Category Archives: Trade Secrets

Password protection not enough to protect trade secrets

In the case of Liebert Corp. v. Mazur, the Illinois Court of Appeals has held that customer lists stored online in password protected directories were not entitled to trade secret protection where employer did not adequately make employees aware of the lists’ confidential nature.

After several former sales representatives began working for a competitor, Plaintiffs Zonatherm Products and Liebert Corporation filed suit for violations of the Illinois Trade Secrets Act (ITSA), 765 ILCS 1065/1 et seq. and sought a preliminary injunction against the former sales representatives. The court denied the motion for preliminary injunction and plaintiffs appealed.

Zonatherm and Liebert claimed that one of the trade secrets defendants had misappropriated was the plaintiffs’ customer lists. These customer lists were stored online on a server in password protected directories, and each sales representative had a copy on his or her desktop computer. One of the issues on appeal was whether the customer lists could be protected as a trade secret under the ITSA.

To establish that information is a trade secret under the ITSA, two requirements must be met: (1) the plaintiff must show the information was sufficiently secret to give the plaintiff a competitive advantage, and (2) the plaintiff must show that it took affirmative measures to prevent others from acquiring or using the information. Although the court determined in this case that the customer lists met the first requirement, it denied trade secret protection based on the second requirement.

The court held that “[r]estricting access to sensitive information by assigning employees passwords on a need-to-know basis is a step in the right direction.” This precaution in and of itself, however was not enough. The court was “troubled by the failure to either require employees to sign confidentiality agreements, advise employees that its records were confidential, or label the information as confidential.” There was insufficient evidence in the record to show the employees understood the information to be confidential, thus the trial court’s finding that the customer lists were not trade secrets was not against the manifest weight of the evidence.

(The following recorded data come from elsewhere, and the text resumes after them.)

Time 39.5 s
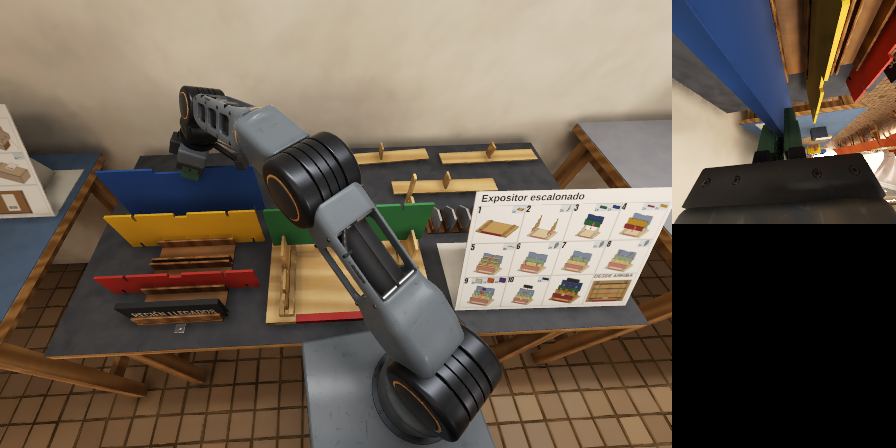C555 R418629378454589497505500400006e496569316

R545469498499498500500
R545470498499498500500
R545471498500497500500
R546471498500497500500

Liebert Corp. v. Mazur, — N.E.2d —, 2005 WL 762954 (Ill.App. 1st Dist., April 5, 2005).

Misappropriation of web development services not unfair competition

In Atari, Inc. v. Games, Inc., arising from a dispute over an agreement to license games for online use, the U.S. District Court for the Southern District of New York dismissed defendant’s counterclaim for unfair competition, holding that such a claim could not stand where (1) alleged misappropriation was merely of services and not of knowledge, and (2) counterclaimant had not shown it was the exclusive owner of rights allegedly infringed.

In early 2004, the parties entered into an agreement whereby Games would acquire the domain name Games.com, the website located there, and an exclusive right to provide online versions of certain games such as Scrabble. The parties structured the transaction to occur over a period of time, culminating in a final payment to be made by Games, at which time Games would acquire the exclusive license to the website and online versions of the games.

Before the exclusive license was to be turned over to Games, Atari was to continue developing the Games.com site, and was to incorporate advertising on the site to raise revenue. Atari was slow in implementing the advertising, and Games assisted in implementing the advertising before it was to acquire the exclusive license.

Soon before the date the final payment was due, Games learned that there was another online version of Scrabble available, which would violate the exclusivity of its license. For various reasons, the parties ended up in litigation, asserting claims and counterclaims against one another.

Among the counterclaims that Games brought forth was one for unfair competition. The plaintiffs moved to dismiss, and the court granted plaintiffs’ motion.

As one aspect of its unfair competition claim, Games asserted that Atari had misappropriated the “labor and know-how” of Games employees who had figured out how to place advertising on the Games.com website during the period before the site was to be transferred. The court noted that “under New York law, ‘the gravamen of a claim of unfair competition is the bad faith misappropriation of a commercial advantage belonging to another by infringement or dilution of a trademark or trade name or by exploitation of proprietary information or trade secrets.'” The court held that Atari’s alleged misappropriation of “labor and know-how” in implementing the advertising did not meet the gravamen of an unfair competition claim because Games did not allege that it had employed any skill that was proprietary to it, or that could not have been provided by many other companies. The court stated “[t]he alleged misappropriation is therefore of Games’s services, not knowledge, and this will not support an unfair competition claim.”

The other aspect of Games’s unfair competition claim was that the presence of the other versions of the games online infringed rights exclusively held by Games. The court rejected this claim, however, after an examination of the agreement revealed that Games never held such exclusive rights. The grant of such exclusive rights was contingent on the final payment, which admittedly never was made.

Atari, Inc., v. Games, Inc., 2005 WL 447503 (S.D.N.Y., February 24, 2005).